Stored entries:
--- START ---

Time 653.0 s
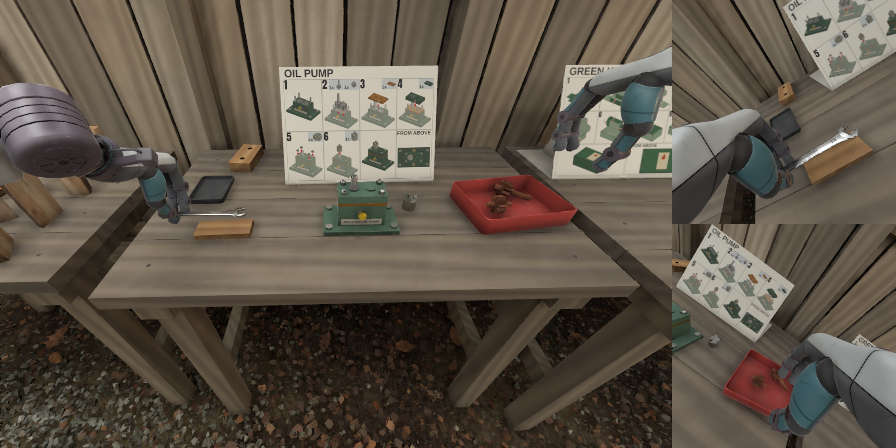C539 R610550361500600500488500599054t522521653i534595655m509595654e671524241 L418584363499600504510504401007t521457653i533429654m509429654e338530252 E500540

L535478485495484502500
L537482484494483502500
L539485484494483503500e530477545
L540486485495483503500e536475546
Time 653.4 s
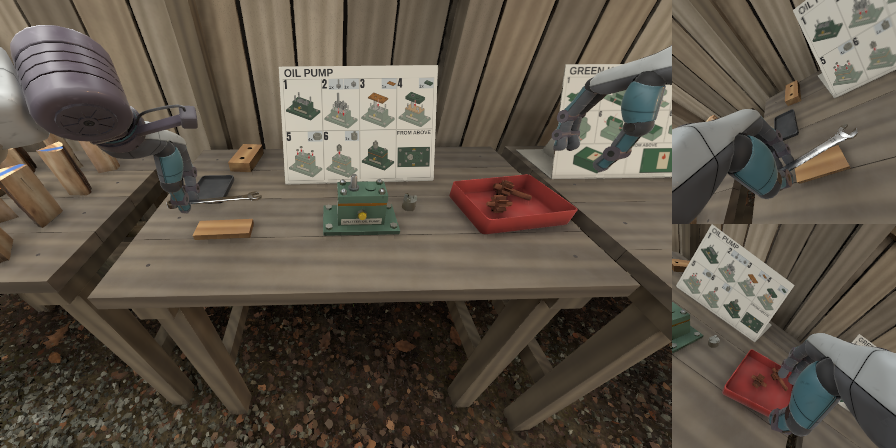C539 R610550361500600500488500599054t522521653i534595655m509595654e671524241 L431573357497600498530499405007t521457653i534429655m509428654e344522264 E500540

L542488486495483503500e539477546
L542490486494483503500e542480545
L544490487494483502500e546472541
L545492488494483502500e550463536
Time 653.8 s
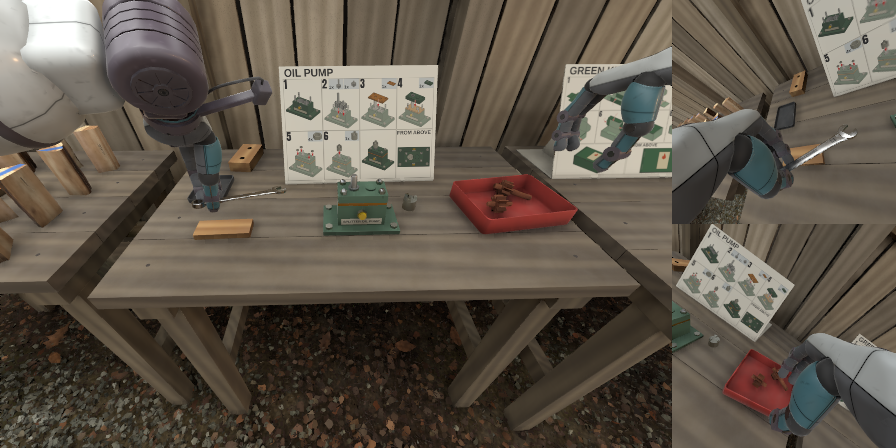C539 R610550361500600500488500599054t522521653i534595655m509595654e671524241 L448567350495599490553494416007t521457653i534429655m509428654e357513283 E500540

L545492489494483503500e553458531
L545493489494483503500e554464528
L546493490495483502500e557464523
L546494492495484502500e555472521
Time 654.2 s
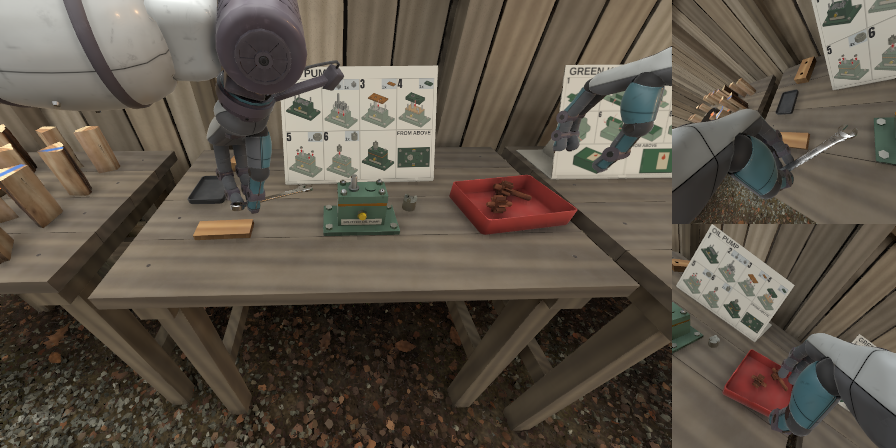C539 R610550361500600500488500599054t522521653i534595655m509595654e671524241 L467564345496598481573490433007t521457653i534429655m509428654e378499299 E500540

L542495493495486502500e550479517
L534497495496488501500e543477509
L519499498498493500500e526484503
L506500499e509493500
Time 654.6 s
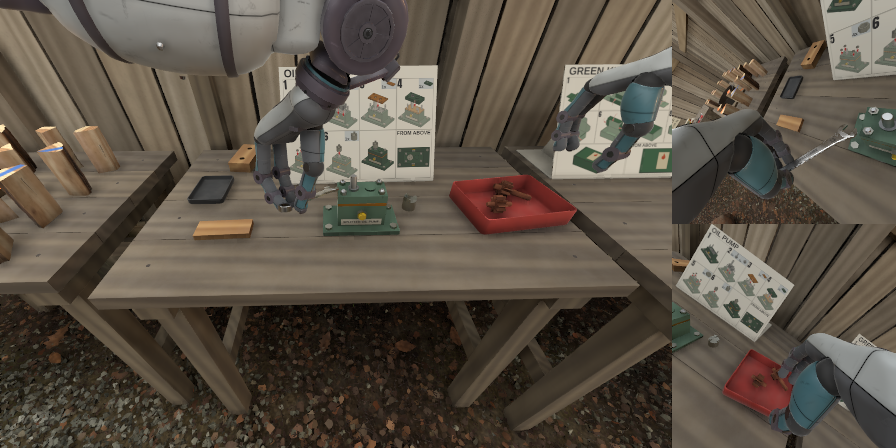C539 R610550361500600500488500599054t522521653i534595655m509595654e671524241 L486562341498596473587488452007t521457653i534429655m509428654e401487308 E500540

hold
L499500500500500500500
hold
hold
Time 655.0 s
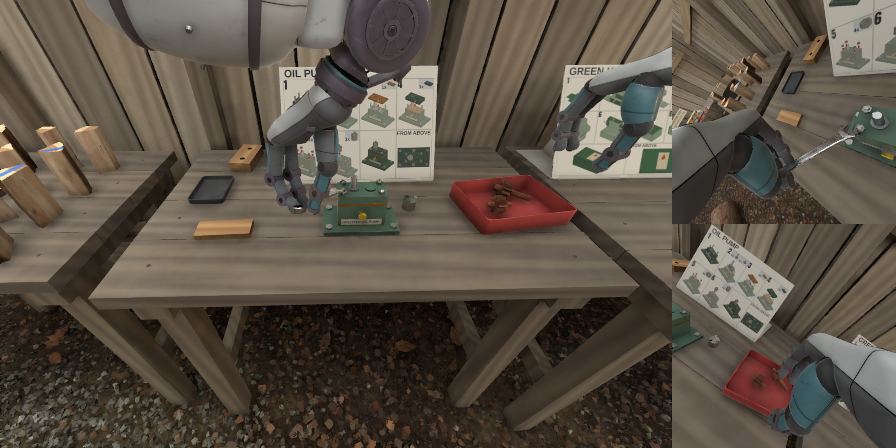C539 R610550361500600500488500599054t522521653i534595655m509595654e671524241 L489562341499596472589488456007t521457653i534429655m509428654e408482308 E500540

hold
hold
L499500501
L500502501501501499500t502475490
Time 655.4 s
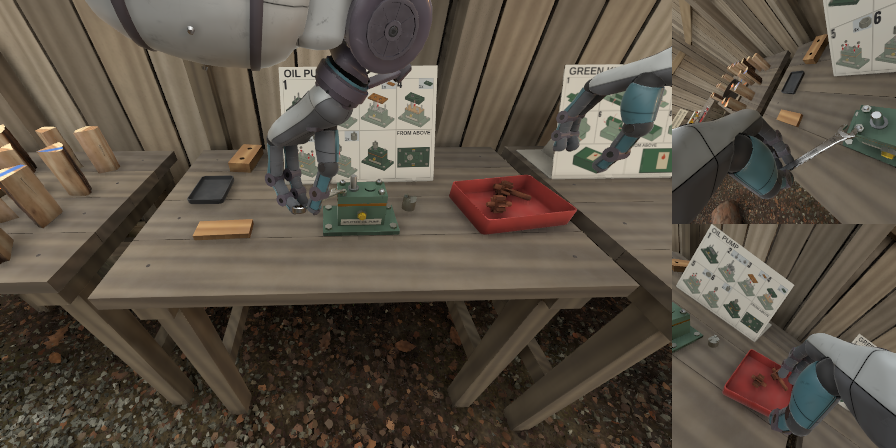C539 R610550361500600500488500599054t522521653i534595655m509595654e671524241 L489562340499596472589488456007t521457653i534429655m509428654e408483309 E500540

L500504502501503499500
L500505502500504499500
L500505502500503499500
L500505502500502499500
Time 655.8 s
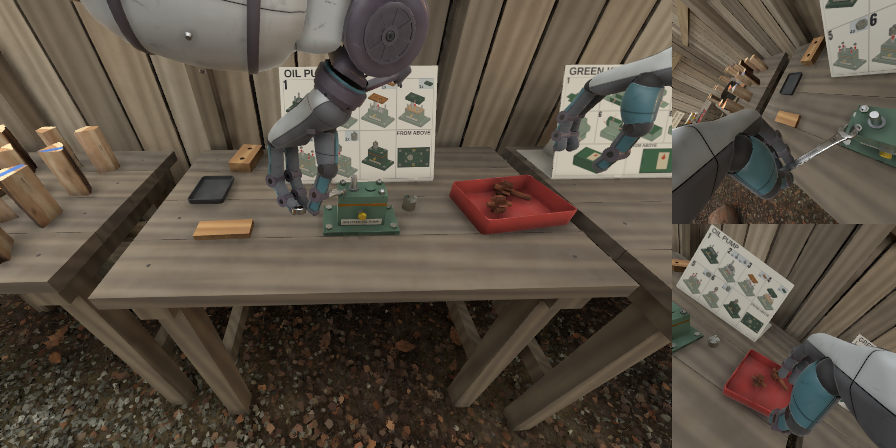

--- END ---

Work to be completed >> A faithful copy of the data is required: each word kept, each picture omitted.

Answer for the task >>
Time 653.0 s
C539 R610550361500600500488500599054t522521653i534595655m509595654e671524241 L418584363499600504510504401007t521457653i533429654m509429654e338530252 E500540

L535478485495484502500
L537482484494483502500
L539485484494483503500e530477545
L540486485495483503500e536475546
Time 653.4 s
C539 R610550361500600500488500599054t522521653i534595655m509595654e671524241 L431573357497600498530499405007t521457653i534429655m509428654e344522264 E500540

L542488486495483503500e539477546
L542490486494483503500e542480545
L544490487494483502500e546472541
L545492488494483502500e550463536
Time 653.8 s
C539 R610550361500600500488500599054t522521653i534595655m509595654e671524241 L448567350495599490553494416007t521457653i534429655m509428654e357513283 E500540

L545492489494483503500e553458531
L545493489494483503500e554464528
L546493490495483502500e557464523
L546494492495484502500e555472521
Time 654.2 s
C539 R610550361500600500488500599054t522521653i534595655m509595654e671524241 L467564345496598481573490433007t521457653i534429655m509428654e378499299 E500540

L542495493495486502500e550479517
L534497495496488501500e543477509
L519499498498493500500e526484503
L506500499e509493500
Time 654.6 s
C539 R610550361500600500488500599054t522521653i534595655m509595654e671524241 L486562341498596473587488452007t521457653i534429655m509428654e401487308 E500540

hold
L499500500500500500500
hold
hold
Time 655.0 s
C539 R610550361500600500488500599054t522521653i534595655m509595654e671524241 L489562341499596472589488456007t521457653i534429655m509428654e408482308 E500540

hold
hold
L499500501
L500502501501501499500t502475490
Time 655.4 s
C539 R610550361500600500488500599054t522521653i534595655m509595654e671524241 L489562340499596472589488456007t521457653i534429655m509428654e408483309 E500540

L500504502501503499500
L500505502500504499500
L500505502500503499500
L500505502500502499500
Time 655.8 s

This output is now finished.